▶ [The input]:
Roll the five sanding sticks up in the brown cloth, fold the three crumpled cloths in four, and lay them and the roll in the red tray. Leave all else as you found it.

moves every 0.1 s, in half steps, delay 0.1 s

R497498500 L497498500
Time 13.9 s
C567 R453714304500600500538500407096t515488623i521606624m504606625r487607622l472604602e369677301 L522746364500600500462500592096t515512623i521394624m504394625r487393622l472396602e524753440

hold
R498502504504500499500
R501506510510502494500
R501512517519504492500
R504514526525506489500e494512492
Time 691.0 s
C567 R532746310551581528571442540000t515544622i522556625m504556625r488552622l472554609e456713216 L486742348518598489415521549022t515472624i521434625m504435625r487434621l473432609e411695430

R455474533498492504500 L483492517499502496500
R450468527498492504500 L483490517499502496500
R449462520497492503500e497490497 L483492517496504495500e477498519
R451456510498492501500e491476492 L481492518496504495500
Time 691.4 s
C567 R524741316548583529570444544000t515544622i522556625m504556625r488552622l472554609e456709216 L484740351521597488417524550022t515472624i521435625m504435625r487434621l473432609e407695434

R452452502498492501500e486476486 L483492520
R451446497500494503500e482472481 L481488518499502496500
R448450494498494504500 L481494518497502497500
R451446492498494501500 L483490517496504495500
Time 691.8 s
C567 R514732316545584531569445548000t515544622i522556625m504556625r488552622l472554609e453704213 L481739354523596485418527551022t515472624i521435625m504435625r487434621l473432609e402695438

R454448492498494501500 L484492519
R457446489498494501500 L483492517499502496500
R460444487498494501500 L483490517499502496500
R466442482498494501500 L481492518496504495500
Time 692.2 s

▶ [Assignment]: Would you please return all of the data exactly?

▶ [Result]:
Roll the five sanding sticks up in the brown cloth, fold the three crumpled cloths in four, and lay them and the roll in the red tray. Leave all else as you found it.

moves every 0.1 s, in half steps, delay 0.1 s

R497498500 L497498500
Time 13.9 s
C567 R453714304500600500538500407096t515488623i521606624m504606625r487607622l472604602e369677301 L522746364500600500462500592096t515512623i521394624m504394625r487393622l472396602e524753440

hold
R498502504504500499500
R501506510510502494500
R501512517519504492500
R504514526525506489500e494512492
Time 691.0 s
C567 R532746310551581528571442540000t515544622i522556625m504556625r488552622l472554609e456713216 L486742348518598489415521549022t515472624i521434625m504435625r487434621l473432609e411695430

R455474533498492504500 L483492517499502496500
R450468527498492504500 L483490517499502496500
R449462520497492503500e497490497 L483492517496504495500e477498519
R451456510498492501500e491476492 L481492518496504495500
Time 691.4 s
C567 R524741316548583529570444544000t515544622i522556625m504556625r488552622l472554609e456709216 L484740351521597488417524550022t515472624i521435625m504435625r487434621l473432609e407695434

R452452502498492501500e486476486 L483492520
R451446497500494503500e482472481 L481488518499502496500
R448450494498494504500 L481494518497502497500
R451446492498494501500 L483490517496504495500
Time 691.8 s
C567 R514732316545584531569445548000t515544622i522556625m504556625r488552622l472554609e453704213 L481739354523596485418527551022t515472624i521435625m504435625r487434621l473432609e402695438

R454448492498494501500 L484492519
R457446489498494501500 L483492517499502496500
R460444487498494501500 L483490517499502496500
R466442482498494501500 L481492518496504495500
Time 692.2 s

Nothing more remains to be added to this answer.